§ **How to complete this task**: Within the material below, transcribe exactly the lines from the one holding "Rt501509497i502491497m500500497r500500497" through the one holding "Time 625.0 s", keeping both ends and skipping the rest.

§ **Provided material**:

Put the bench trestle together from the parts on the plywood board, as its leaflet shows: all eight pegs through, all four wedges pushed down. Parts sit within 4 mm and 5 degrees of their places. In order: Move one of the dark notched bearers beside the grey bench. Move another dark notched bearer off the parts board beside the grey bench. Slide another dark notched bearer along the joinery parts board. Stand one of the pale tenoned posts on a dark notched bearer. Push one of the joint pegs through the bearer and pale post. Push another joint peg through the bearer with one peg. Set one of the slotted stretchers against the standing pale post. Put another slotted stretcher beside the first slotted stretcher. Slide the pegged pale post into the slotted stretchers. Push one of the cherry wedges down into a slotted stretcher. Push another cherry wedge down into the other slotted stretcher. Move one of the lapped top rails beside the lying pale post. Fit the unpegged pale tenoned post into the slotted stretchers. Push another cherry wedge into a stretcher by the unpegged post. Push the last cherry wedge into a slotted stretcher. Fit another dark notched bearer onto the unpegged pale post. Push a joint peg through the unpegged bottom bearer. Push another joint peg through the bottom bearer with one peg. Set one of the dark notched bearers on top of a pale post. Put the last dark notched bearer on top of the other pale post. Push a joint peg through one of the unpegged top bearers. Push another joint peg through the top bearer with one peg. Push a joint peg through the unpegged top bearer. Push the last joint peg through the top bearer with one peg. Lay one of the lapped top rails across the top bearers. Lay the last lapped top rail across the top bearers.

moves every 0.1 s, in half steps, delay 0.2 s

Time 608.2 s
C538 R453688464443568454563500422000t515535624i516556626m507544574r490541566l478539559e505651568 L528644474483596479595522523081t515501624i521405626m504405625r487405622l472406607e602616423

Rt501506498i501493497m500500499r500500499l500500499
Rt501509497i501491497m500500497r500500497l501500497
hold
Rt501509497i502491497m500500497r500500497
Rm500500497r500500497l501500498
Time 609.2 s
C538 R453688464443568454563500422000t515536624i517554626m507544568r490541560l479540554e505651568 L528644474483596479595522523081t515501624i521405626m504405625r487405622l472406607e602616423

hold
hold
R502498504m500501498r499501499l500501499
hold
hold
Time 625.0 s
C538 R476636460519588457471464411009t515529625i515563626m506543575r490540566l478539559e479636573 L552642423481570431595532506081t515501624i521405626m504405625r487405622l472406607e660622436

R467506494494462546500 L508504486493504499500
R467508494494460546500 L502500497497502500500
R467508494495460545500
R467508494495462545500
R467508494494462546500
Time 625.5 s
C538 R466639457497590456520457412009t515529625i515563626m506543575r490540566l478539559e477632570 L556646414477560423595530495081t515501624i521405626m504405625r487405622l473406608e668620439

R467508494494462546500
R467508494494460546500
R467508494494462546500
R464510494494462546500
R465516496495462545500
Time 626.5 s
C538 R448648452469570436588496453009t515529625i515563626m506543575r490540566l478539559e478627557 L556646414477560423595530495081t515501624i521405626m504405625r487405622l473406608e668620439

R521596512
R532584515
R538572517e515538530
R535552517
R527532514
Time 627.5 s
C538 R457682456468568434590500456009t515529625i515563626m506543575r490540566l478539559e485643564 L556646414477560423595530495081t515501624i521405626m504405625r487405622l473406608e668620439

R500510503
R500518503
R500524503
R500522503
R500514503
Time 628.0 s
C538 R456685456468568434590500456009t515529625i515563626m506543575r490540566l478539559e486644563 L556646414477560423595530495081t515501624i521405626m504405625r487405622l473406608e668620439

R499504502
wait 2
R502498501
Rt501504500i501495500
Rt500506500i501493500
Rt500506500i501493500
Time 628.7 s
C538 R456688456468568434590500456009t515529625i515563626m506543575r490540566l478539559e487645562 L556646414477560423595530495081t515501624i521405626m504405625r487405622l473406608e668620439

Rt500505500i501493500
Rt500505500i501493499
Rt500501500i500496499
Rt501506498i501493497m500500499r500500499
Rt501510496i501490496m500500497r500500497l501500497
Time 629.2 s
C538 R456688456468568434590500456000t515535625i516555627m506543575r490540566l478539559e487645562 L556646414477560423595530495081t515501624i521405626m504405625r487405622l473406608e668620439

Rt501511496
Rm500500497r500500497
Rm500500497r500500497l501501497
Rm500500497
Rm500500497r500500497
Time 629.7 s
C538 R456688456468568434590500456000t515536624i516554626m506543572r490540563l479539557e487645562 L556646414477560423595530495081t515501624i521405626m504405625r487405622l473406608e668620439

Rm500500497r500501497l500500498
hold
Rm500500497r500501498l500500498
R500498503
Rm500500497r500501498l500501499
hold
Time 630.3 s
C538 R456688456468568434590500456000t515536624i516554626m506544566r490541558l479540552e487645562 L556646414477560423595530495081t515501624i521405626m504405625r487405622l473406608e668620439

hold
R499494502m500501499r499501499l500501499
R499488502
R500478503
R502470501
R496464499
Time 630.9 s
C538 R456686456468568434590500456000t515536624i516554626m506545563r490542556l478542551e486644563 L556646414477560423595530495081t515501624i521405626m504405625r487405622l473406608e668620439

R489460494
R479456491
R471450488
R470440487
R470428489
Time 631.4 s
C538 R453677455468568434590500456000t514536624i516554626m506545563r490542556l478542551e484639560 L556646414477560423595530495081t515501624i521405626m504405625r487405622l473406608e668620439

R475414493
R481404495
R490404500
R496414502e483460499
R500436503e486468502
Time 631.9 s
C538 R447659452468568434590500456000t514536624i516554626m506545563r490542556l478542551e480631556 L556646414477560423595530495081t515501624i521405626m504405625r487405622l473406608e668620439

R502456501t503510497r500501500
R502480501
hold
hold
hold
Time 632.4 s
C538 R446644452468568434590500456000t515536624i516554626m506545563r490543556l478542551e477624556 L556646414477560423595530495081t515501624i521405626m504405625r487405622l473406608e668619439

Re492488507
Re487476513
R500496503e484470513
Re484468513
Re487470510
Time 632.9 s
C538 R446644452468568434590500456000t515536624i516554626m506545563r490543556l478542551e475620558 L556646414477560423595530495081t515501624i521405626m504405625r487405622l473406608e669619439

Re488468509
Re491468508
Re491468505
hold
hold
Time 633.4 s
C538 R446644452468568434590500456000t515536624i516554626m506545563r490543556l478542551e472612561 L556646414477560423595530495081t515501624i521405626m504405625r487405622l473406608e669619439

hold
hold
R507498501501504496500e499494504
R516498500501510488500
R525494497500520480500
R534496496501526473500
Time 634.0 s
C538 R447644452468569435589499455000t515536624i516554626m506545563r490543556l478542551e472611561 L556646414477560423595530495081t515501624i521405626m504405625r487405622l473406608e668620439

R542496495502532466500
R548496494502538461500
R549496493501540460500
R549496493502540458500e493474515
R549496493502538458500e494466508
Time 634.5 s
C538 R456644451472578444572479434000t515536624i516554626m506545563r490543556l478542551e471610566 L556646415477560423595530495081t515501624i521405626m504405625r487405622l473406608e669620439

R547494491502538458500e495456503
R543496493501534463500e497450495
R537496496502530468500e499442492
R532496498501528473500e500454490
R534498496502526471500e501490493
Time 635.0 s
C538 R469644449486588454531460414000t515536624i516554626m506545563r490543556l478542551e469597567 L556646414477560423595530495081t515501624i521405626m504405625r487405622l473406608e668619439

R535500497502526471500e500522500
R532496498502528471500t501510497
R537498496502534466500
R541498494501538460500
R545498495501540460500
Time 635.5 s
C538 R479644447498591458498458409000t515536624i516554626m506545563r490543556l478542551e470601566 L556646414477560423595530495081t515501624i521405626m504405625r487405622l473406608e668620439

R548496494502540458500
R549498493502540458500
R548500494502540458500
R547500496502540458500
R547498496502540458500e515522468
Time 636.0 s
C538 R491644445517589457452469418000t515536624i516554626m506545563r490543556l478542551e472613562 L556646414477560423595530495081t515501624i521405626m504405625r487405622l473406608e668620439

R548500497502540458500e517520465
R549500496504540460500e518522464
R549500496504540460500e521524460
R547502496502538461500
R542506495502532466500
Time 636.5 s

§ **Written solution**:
Rt501509497i502491497m500500497r500500497
Rm500500497r500500497l501500498
Time 609.2 s
C538 R453688464443568454563500422000t515536624i517554626m507544568r490541560l479540554e505651568 L528644474483596479595522523081t515501624i521405626m504405625r487405622l472406607e602616423

hold
hold
R502498504m500501498r499501499l500501499
hold
hold
Time 625.0 s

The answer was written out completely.